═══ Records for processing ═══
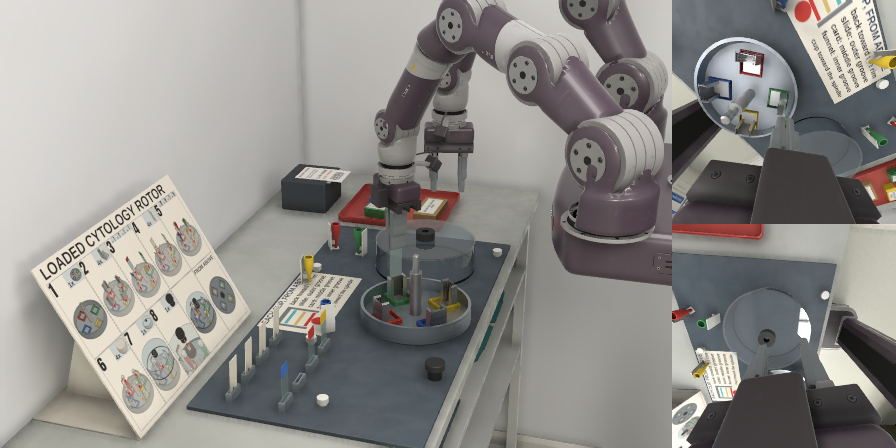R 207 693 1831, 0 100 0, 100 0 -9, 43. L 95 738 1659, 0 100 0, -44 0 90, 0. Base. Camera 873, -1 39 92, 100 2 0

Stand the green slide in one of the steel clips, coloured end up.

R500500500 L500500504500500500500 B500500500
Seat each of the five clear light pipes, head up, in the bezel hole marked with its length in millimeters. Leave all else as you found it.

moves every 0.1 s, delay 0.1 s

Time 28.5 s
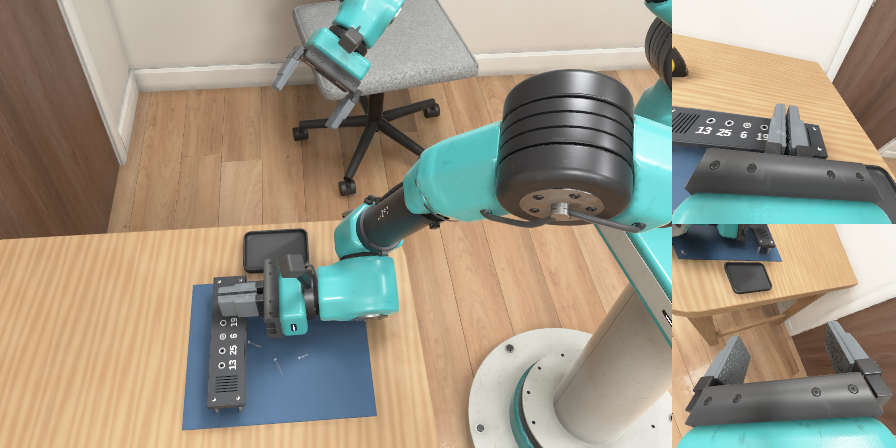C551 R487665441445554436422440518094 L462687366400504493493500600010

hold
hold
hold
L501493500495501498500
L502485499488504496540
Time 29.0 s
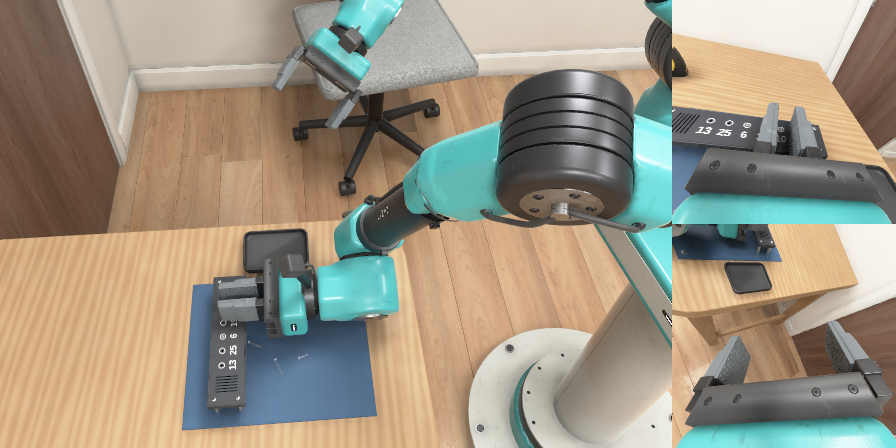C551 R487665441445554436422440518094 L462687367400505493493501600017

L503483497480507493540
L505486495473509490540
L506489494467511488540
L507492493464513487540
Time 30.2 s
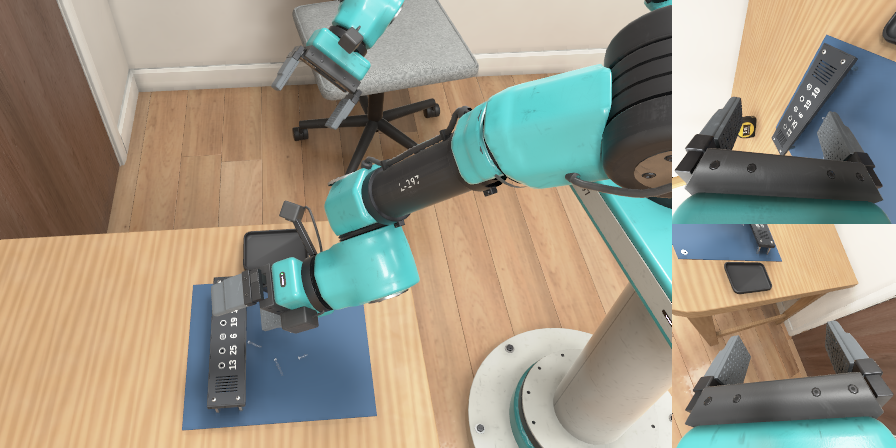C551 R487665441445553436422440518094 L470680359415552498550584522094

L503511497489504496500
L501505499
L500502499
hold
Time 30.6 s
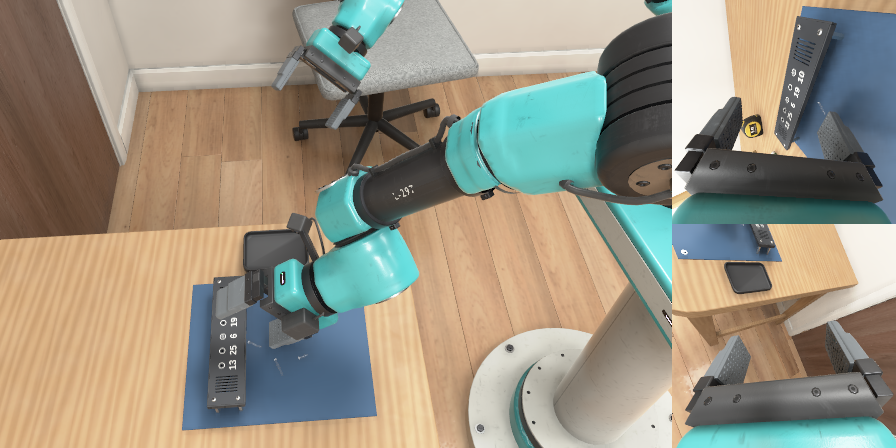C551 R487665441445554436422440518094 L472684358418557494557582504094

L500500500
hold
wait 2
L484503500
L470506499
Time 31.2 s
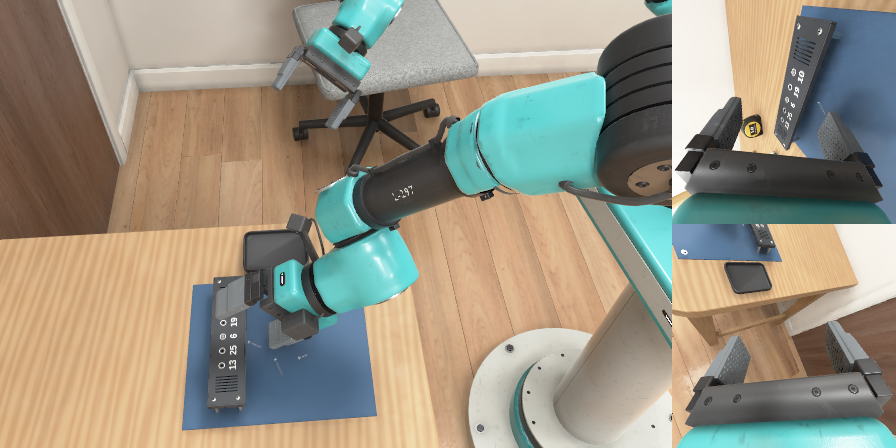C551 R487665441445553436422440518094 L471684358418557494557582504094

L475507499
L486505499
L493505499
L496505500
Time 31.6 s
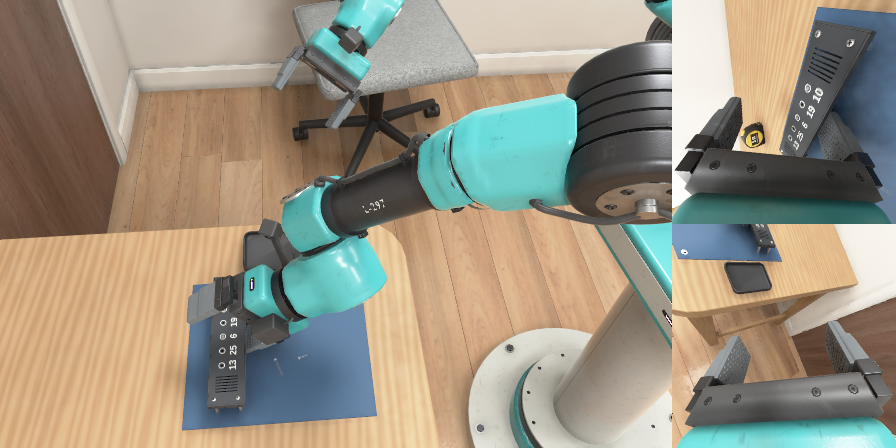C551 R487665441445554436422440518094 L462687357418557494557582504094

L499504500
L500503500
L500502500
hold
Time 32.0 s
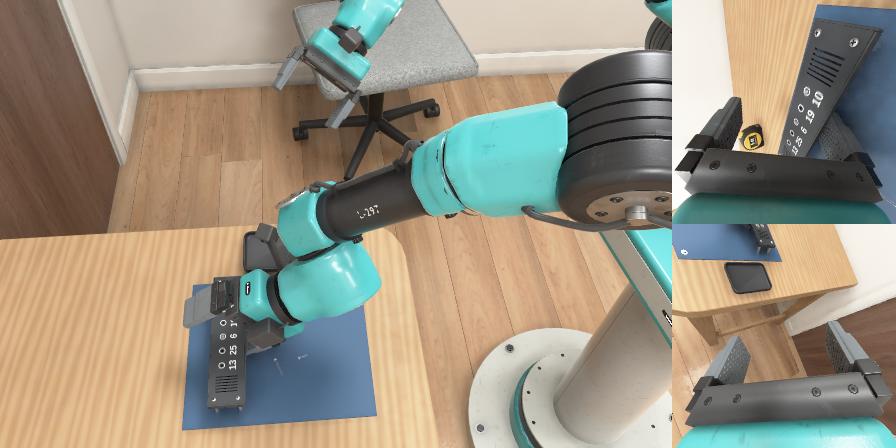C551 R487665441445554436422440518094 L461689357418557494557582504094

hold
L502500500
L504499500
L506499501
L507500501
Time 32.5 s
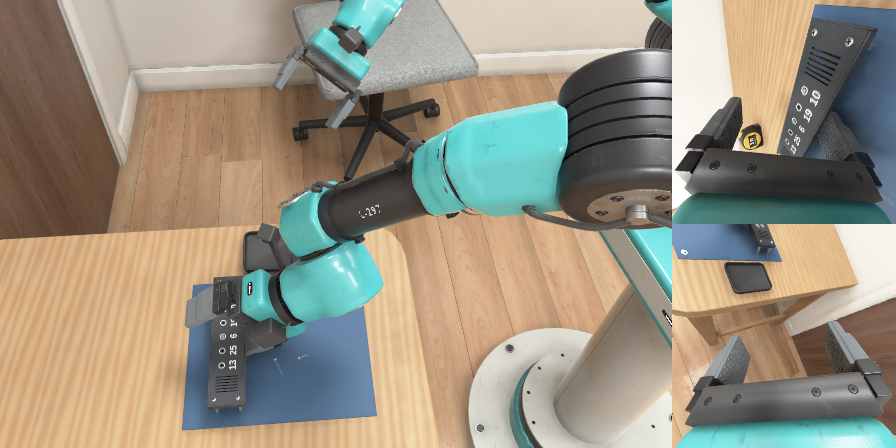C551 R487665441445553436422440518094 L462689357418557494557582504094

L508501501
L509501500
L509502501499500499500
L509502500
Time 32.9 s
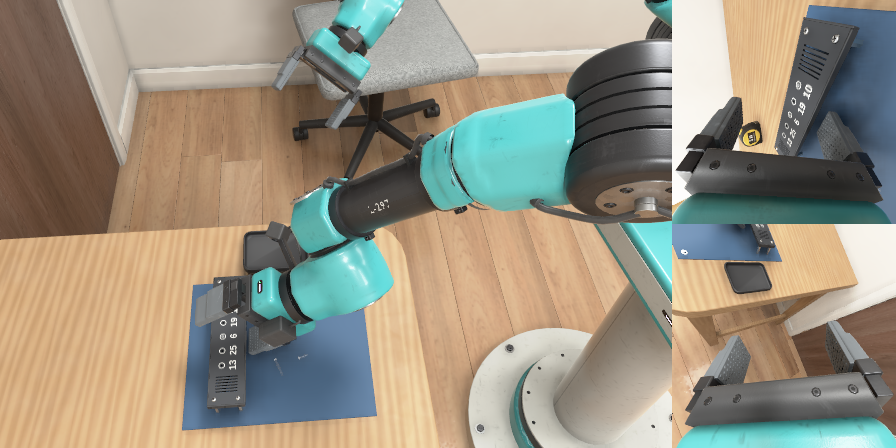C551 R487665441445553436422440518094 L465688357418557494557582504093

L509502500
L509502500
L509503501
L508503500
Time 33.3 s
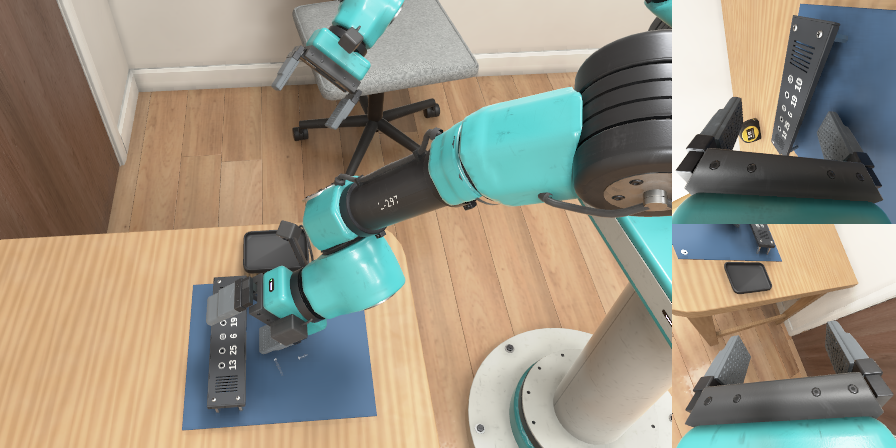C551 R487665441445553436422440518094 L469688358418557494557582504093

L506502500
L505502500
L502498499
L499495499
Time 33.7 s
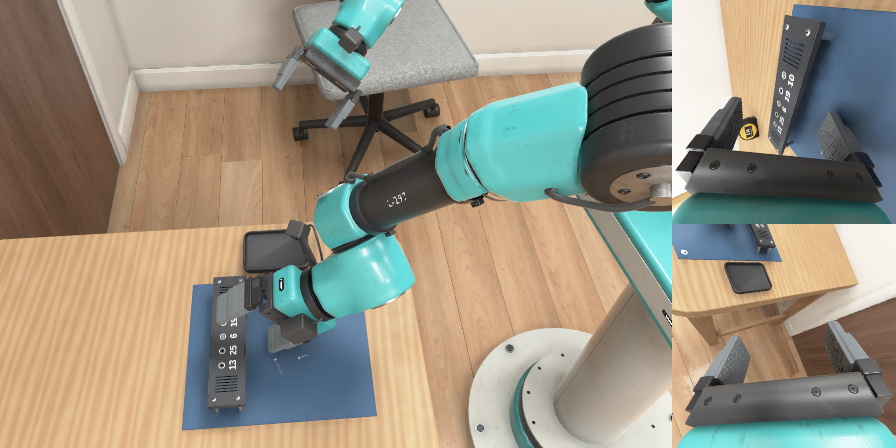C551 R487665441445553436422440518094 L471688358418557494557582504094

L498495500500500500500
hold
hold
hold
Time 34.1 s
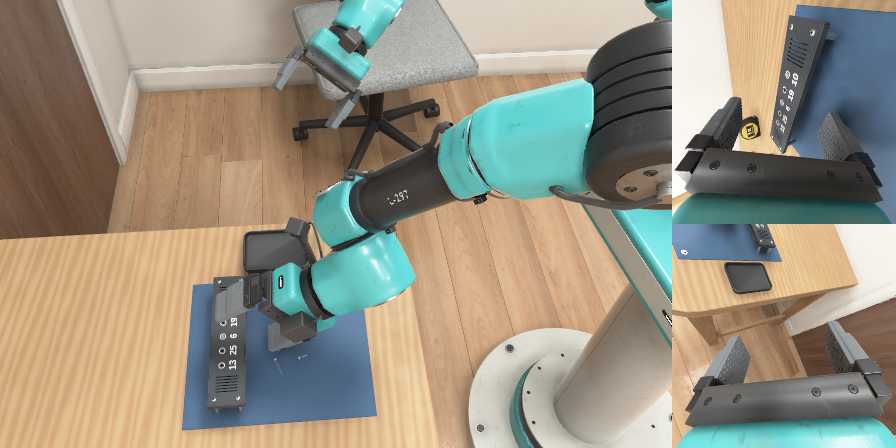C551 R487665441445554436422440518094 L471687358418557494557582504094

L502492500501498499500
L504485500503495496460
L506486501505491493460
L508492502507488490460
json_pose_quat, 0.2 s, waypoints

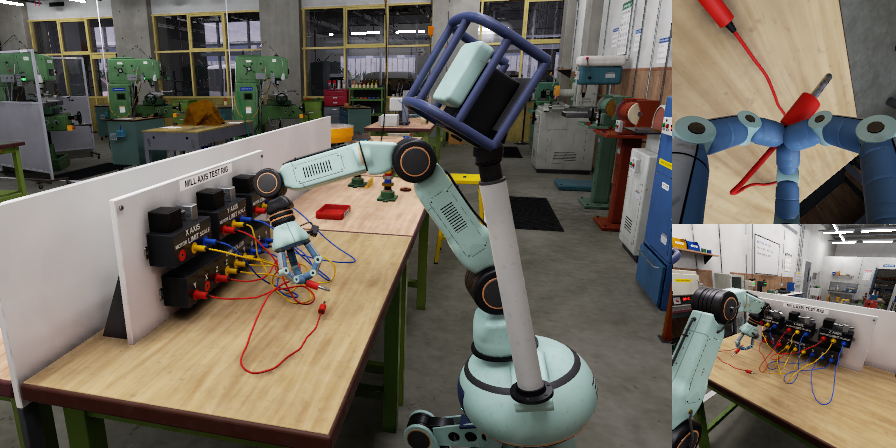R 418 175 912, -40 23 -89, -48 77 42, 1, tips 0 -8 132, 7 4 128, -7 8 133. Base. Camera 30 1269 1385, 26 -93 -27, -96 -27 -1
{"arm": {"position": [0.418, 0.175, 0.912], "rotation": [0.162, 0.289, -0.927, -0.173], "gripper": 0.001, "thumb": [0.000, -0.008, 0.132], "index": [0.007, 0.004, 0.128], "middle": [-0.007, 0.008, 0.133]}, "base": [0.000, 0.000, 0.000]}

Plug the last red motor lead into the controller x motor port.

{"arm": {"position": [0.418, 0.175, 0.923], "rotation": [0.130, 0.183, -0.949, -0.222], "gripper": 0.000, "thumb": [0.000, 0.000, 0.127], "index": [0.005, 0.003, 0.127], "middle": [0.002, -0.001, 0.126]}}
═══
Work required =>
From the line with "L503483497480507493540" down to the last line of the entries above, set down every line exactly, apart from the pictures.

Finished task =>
L503483497480507493540
L505486495473509490540
L506489494467511488540
L507492493464513487540
Time 30.2 s
C551 R487665441445553436422440518094 L470680359415552498550584522094

L503511497489504496500
L501505499
L500502499
hold
Time 30.6 s
C551 R487665441445554436422440518094 L472684358418557494557582504094

L500500500
hold
wait 2
L484503500
L470506499
Time 31.2 s
C551 R487665441445553436422440518094 L471684358418557494557582504094

L475507499
L486505499
L493505499
L496505500
Time 31.6 s
C551 R487665441445554436422440518094 L462687357418557494557582504094

L499504500
L500503500
L500502500
hold
Time 32.0 s
C551 R487665441445554436422440518094 L461689357418557494557582504094

hold
L502500500
L504499500
L506499501
L507500501
Time 32.5 s
C551 R487665441445553436422440518094 L462689357418557494557582504094

L508501501
L509501500
L509502501499500499500
L509502500
Time 32.9 s
C551 R487665441445553436422440518094 L465688357418557494557582504093

L509502500
L509502500
L509503501
L508503500
Time 33.3 s
C551 R487665441445553436422440518094 L469688358418557494557582504093

L506502500
L505502500
L502498499
L499495499
Time 33.7 s
C551 R487665441445553436422440518094 L471688358418557494557582504094

L498495500500500500500
hold
hold
hold
Time 34.1 s
C551 R487665441445554436422440518094 L471687358418557494557582504094

L502492500501498499500
L504485500503495496460
L506486501505491493460
L508492502507488490460
json_pose_quat, 0.2 s, waypoints

R 418 175 912, -40 23 -89, -48 77 42, 1, tips 0 -8 132, 7 4 128, -7 8 133. Base. Camera 30 1269 1385, 26 -93 -27, -96 -27 -1
{"arm": {"position": [0.418, 0.175, 0.912], "rotation": [0.162, 0.289, -0.927, -0.173], "gripper": 0.001, "thumb": [0.000, -0.008, 0.132], "index": [0.007, 0.004, 0.128], "middle": [-0.007, 0.008, 0.133]}, "base": [0.000, 0.000, 0.000]}

Plug the last red motor lead into the controller x motor port.

{"arm": {"position": [0.418, 0.175, 0.923], "rotation": [0.130, 0.183, -0.949, -0.222], "gripper": 0.000, "thumb": [0.000, 0.000, 0.127], "index": [0.005, 0.003, 0.127], "middle": [0.002, -0.001, 0.126]}}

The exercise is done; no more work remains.